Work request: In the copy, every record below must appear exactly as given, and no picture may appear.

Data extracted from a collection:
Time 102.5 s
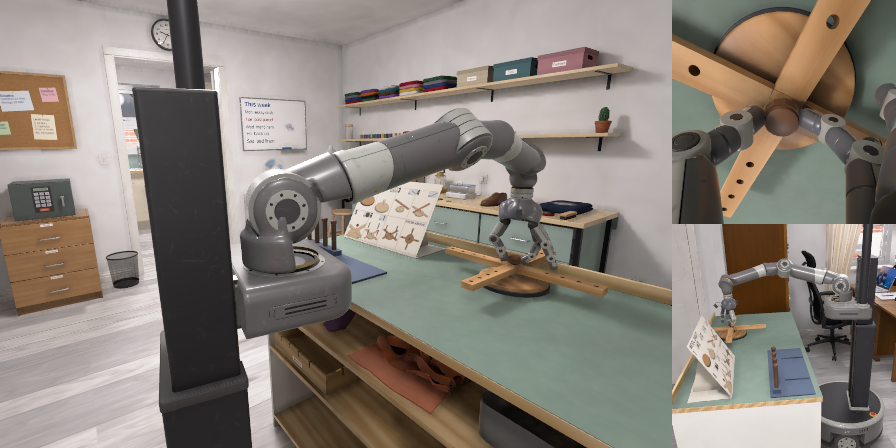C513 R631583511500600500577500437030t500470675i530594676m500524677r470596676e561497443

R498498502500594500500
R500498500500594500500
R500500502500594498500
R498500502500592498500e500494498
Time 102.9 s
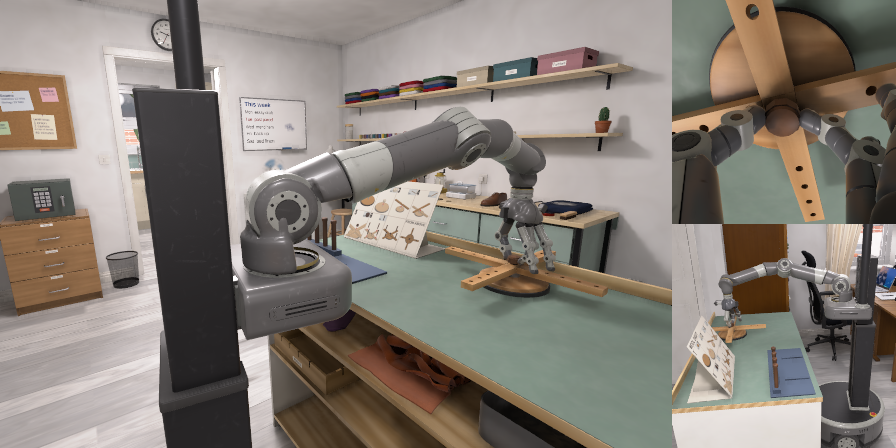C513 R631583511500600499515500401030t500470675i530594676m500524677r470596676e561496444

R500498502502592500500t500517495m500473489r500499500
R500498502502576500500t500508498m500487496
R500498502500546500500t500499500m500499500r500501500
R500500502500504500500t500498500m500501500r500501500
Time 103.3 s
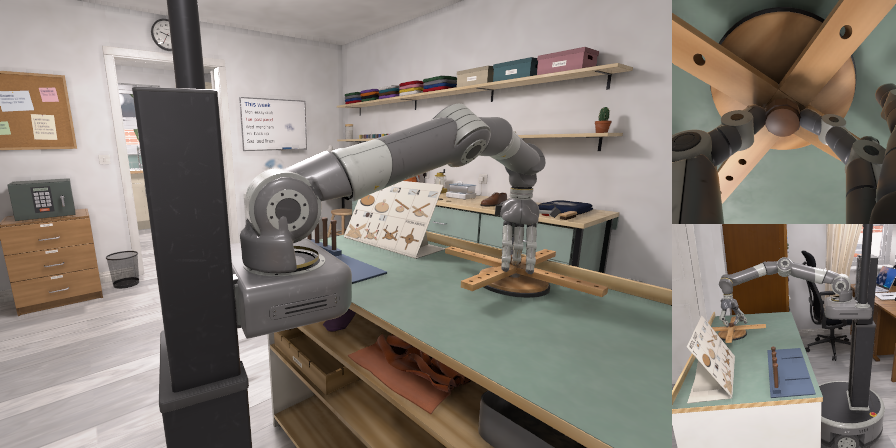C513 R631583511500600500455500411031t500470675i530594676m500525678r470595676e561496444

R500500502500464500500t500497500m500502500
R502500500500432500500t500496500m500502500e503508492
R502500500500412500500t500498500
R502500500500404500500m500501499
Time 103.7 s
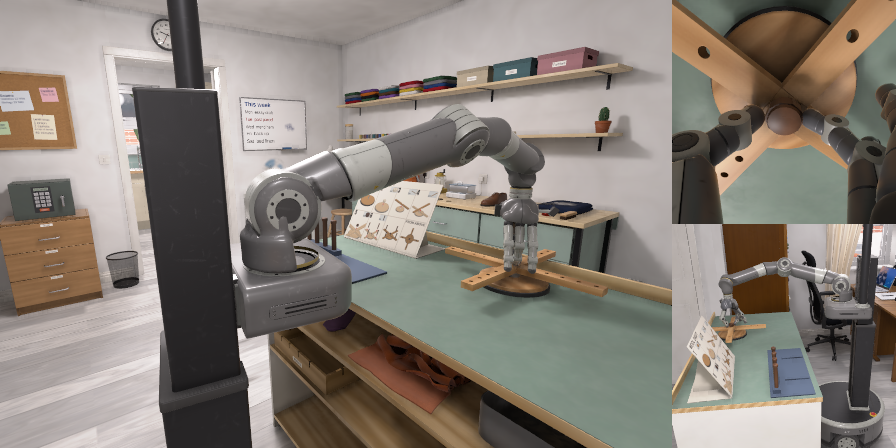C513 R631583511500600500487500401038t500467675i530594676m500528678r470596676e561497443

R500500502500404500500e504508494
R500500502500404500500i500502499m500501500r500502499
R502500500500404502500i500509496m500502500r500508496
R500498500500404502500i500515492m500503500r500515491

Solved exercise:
Time 102.5 s
C513 R631583511500600500577500437030t500470675i530594676m500524677r470596676e561497443

R498498502500594500500
R500498500500594500500
R500500502500594498500
R498500502500592498500e500494498
Time 102.9 s
C513 R631583511500600499515500401030t500470675i530594676m500524677r470596676e561496444

R500498502502592500500t500517495m500473489r500499500
R500498502502576500500t500508498m500487496
R500498502500546500500t500499500m500499500r500501500
R500500502500504500500t500498500m500501500r500501500
Time 103.3 s
C513 R631583511500600500455500411031t500470675i530594676m500525678r470595676e561496444

R500500502500464500500t500497500m500502500
R502500500500432500500t500496500m500502500e503508492
R502500500500412500500t500498500
R502500500500404500500m500501499
Time 103.7 s
C513 R631583511500600500487500401038t500467675i530594676m500528678r470596676e561497443

R500500502500404500500e504508494
R500500502500404500500i500502499m500501500r500502499
R502500500500404502500i500509496m500502500r500508496
R500498500500404502500i500515492m500503500r500515491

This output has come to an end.